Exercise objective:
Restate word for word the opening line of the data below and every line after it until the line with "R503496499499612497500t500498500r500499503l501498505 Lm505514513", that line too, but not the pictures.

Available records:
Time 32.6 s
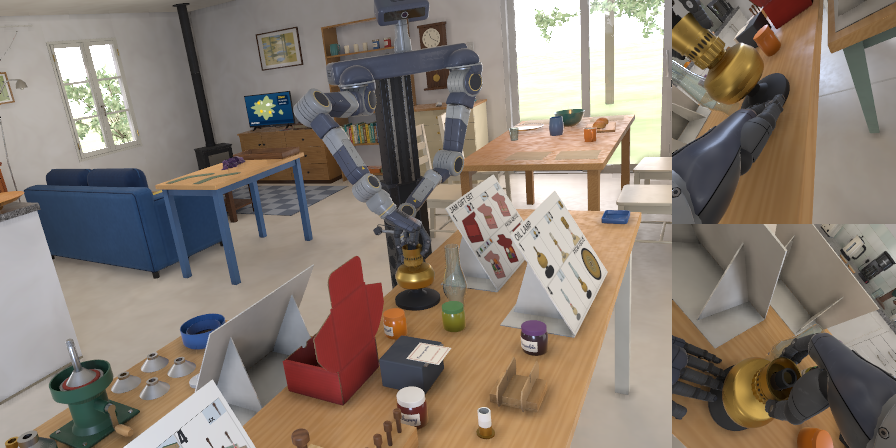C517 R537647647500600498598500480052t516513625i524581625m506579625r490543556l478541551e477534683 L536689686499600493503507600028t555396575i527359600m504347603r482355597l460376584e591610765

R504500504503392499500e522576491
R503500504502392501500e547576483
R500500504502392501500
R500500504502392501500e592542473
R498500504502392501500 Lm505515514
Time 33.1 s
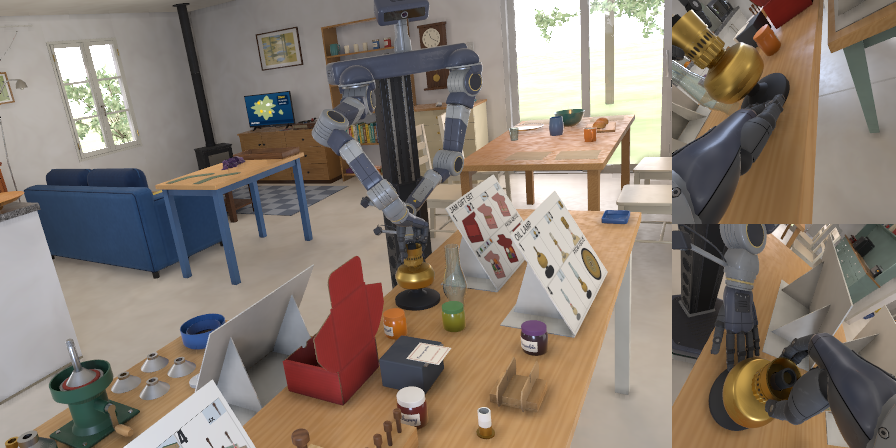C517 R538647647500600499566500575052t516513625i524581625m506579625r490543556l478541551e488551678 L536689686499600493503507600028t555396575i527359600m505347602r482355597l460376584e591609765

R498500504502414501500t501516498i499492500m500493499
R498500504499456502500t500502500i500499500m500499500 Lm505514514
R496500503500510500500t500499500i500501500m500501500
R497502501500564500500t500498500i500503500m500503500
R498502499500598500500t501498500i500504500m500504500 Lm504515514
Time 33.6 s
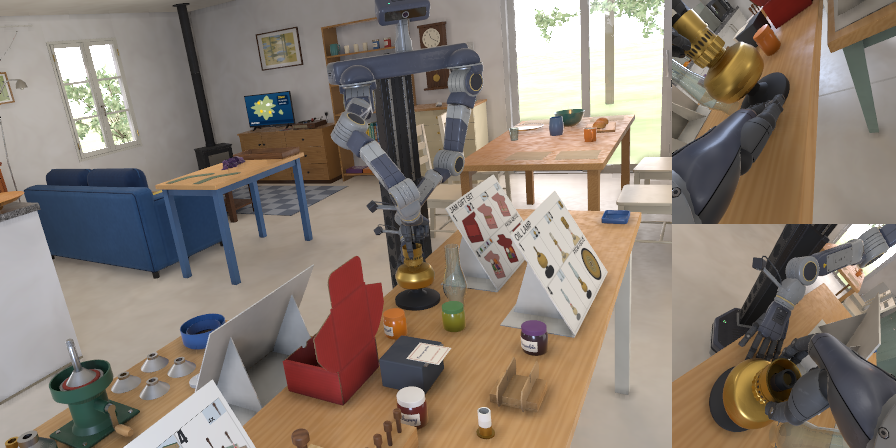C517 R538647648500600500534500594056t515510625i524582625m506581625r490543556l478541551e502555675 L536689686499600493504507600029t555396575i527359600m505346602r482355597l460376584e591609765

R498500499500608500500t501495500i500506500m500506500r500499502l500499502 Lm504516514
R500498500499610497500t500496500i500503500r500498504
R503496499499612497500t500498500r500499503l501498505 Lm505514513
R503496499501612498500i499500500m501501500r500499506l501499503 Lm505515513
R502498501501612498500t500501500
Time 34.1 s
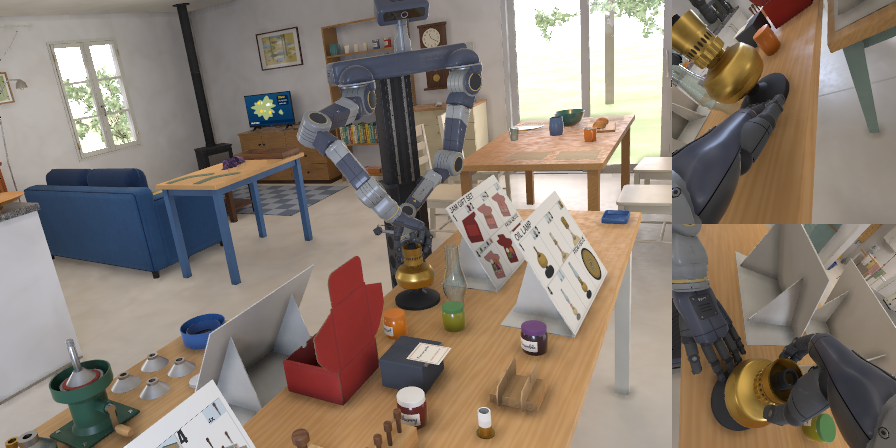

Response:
Time 32.6 s
C517 R537647647500600498598500480052t516513625i524581625m506579625r490543556l478541551e477534683 L536689686499600493503507600028t555396575i527359600m504347603r482355597l460376584e591610765

R504500504503392499500e522576491
R503500504502392501500e547576483
R500500504502392501500
R500500504502392501500e592542473
R498500504502392501500 Lm505515514
Time 33.1 s
C517 R538647647500600499566500575052t516513625i524581625m506579625r490543556l478541551e488551678 L536689686499600493503507600028t555396575i527359600m505347602r482355597l460376584e591609765

R498500504502414501500t501516498i499492500m500493499
R498500504499456502500t500502500i500499500m500499500 Lm505514514
R496500503500510500500t500499500i500501500m500501500
R497502501500564500500t500498500i500503500m500503500
R498502499500598500500t501498500i500504500m500504500 Lm504515514
Time 33.6 s
C517 R538647648500600500534500594056t515510625i524582625m506581625r490543556l478541551e502555675 L536689686499600493504507600029t555396575i527359600m505346602r482355597l460376584e591609765

R498500499500608500500t501495500i500506500m500506500r500499502l500499502 Lm504516514
R500498500499610497500t500496500i500503500r500498504
R503496499499612497500t500498500r500499503l501498505 Lm505514513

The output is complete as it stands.